Jackson Lewis Initiatives to Address E-Discovery Issues

Jackson Lewis has invested significant resources to be a leader in helping organizations navigate through  e-discovery and law-related workplace technology issues.   Our national workplace law firm has established an E-discovery and Workplace Technology practice group dedicated to assisting employers in establishing practical electronic information retention policies, in implementing effective litigation hold procedures and in handling complex and/or emergent e-discovery matters.  The Firm's E-discovery and Workplace Technology practice group also provides ongoing internal training through the Jackson Lewis E-Discovery U™ program so that our attorneys and other professional staff are fully prepared to handle e-discovery and digital evidence. 

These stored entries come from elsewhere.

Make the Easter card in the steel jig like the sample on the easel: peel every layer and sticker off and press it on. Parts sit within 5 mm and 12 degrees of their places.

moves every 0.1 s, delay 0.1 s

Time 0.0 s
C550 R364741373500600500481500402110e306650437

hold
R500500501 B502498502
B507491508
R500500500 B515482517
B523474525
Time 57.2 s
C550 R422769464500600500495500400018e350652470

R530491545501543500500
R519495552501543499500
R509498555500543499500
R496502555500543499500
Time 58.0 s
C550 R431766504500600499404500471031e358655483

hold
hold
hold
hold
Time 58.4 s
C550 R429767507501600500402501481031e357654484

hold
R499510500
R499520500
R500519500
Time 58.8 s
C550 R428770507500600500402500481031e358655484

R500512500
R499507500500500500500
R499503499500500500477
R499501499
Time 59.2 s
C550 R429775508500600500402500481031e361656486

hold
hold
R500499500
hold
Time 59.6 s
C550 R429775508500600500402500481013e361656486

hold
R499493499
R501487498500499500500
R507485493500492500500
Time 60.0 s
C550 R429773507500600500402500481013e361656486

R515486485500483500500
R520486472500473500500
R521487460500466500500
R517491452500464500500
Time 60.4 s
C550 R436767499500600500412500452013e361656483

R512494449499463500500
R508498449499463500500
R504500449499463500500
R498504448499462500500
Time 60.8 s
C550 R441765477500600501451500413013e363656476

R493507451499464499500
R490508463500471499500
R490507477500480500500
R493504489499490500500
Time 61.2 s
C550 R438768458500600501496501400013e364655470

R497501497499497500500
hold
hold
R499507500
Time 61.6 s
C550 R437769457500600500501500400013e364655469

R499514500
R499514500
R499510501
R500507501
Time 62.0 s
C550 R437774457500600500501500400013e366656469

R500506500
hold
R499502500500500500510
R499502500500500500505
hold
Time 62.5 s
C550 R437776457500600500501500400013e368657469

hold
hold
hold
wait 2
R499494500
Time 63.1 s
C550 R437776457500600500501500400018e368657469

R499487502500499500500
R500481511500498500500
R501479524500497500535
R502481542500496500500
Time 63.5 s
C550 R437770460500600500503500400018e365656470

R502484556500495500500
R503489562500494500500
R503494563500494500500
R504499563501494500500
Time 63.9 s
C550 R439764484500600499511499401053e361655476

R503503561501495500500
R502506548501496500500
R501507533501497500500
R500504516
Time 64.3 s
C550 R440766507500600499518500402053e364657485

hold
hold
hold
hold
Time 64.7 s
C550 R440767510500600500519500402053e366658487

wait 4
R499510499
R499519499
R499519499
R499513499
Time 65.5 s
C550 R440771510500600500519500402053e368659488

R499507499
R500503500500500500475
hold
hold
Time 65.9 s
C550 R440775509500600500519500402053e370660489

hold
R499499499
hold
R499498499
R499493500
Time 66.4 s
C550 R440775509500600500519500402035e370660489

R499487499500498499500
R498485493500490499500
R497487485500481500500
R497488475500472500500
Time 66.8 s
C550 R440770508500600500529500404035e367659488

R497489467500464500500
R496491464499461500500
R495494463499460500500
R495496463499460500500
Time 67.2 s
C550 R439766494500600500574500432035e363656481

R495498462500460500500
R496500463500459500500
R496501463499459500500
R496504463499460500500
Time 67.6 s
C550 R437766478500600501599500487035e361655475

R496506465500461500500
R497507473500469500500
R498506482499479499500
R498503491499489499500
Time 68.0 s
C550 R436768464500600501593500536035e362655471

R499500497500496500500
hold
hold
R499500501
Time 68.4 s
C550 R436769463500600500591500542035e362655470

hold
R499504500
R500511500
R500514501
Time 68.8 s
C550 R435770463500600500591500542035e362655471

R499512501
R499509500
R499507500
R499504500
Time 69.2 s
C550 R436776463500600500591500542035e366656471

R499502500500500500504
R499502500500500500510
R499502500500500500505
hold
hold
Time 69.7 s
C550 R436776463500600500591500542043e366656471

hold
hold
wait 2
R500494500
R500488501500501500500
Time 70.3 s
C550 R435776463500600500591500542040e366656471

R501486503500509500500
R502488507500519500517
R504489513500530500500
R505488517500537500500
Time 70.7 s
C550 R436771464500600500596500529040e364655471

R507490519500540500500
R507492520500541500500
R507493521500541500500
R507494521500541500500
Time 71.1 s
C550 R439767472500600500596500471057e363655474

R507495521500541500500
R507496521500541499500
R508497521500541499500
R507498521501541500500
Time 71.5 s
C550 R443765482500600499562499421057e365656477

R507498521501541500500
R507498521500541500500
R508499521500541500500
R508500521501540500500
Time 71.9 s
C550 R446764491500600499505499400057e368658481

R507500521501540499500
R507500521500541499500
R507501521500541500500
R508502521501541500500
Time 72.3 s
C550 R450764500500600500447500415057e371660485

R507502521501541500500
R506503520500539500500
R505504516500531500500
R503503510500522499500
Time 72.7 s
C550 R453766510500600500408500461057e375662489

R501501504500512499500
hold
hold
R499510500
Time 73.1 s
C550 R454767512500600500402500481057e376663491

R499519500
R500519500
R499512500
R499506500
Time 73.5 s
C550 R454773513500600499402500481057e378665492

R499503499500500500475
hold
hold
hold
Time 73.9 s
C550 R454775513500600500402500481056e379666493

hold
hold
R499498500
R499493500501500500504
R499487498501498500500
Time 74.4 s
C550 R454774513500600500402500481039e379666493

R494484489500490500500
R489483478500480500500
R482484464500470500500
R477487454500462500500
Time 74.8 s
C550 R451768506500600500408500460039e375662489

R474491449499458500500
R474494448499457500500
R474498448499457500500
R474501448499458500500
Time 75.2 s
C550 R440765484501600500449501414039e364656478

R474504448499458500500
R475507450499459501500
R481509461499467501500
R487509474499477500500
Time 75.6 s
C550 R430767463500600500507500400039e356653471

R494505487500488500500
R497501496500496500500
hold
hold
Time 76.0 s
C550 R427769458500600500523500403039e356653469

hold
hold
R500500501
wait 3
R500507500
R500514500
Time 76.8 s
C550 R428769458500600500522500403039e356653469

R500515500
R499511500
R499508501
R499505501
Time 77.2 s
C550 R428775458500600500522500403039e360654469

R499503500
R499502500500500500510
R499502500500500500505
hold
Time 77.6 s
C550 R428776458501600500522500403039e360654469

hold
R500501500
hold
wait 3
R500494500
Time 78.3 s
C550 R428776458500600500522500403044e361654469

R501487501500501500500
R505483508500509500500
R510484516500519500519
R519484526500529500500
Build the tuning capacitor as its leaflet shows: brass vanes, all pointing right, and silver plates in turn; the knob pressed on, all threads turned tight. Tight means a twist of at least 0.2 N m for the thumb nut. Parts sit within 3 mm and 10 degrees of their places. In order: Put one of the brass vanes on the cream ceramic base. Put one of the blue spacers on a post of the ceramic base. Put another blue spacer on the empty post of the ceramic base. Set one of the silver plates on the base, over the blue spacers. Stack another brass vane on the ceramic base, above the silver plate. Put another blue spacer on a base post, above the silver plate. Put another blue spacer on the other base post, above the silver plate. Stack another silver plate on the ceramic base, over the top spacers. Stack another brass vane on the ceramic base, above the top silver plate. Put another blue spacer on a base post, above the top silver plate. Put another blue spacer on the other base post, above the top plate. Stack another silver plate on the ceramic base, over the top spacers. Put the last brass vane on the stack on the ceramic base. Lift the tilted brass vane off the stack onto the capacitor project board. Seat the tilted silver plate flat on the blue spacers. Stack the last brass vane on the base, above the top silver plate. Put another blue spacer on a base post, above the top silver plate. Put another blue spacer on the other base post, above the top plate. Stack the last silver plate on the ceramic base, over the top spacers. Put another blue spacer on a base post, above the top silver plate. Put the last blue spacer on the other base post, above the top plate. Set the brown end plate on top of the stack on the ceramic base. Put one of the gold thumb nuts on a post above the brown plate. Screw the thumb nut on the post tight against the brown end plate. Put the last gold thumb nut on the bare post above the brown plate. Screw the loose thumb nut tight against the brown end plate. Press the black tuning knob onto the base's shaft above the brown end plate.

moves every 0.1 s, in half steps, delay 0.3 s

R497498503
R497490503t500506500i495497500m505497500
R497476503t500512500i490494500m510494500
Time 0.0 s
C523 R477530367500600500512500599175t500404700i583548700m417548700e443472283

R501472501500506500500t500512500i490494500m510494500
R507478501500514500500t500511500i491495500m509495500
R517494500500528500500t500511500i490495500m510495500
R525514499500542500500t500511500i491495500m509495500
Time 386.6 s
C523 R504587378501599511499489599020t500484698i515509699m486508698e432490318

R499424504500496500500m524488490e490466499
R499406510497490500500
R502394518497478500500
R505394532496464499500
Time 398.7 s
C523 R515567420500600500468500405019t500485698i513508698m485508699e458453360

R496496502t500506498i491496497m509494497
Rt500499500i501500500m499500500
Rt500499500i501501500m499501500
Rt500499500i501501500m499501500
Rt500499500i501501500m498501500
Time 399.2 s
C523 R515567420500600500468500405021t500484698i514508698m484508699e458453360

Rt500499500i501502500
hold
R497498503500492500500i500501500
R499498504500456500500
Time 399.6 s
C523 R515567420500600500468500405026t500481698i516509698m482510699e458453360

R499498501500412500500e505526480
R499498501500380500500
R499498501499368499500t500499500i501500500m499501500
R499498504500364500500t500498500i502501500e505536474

We know that most of the cost of litigation is incurred during the discovery process. We have invested in the latest litigation support technology to handle litigation and other workplace law matters in the most efficient way possible.  We have an enterprise license for Summation®, the industry leading litigation support programs and numerous licenses of CaseMap® and Trial Director®.  Our systems are capable of handling routine employment matters as well as more complex matters involving millions of documents.

We are also highly experienced in using technology in the courtroom and have tried cases requiring electronic exhibits, bar coded exhibits, wireless secured networks in the courtroom, synchronized video depositions, and other ways of presenting evidence through the latest technology.


1 According to the Socha-Gelbmann 2005 Electronic Discovery Survey, the cost of e-discovery in 2005 was projected at $1.28 billion, a 55 percent increase over 2004.

2  Cohasset Associates, Inc., April 2005.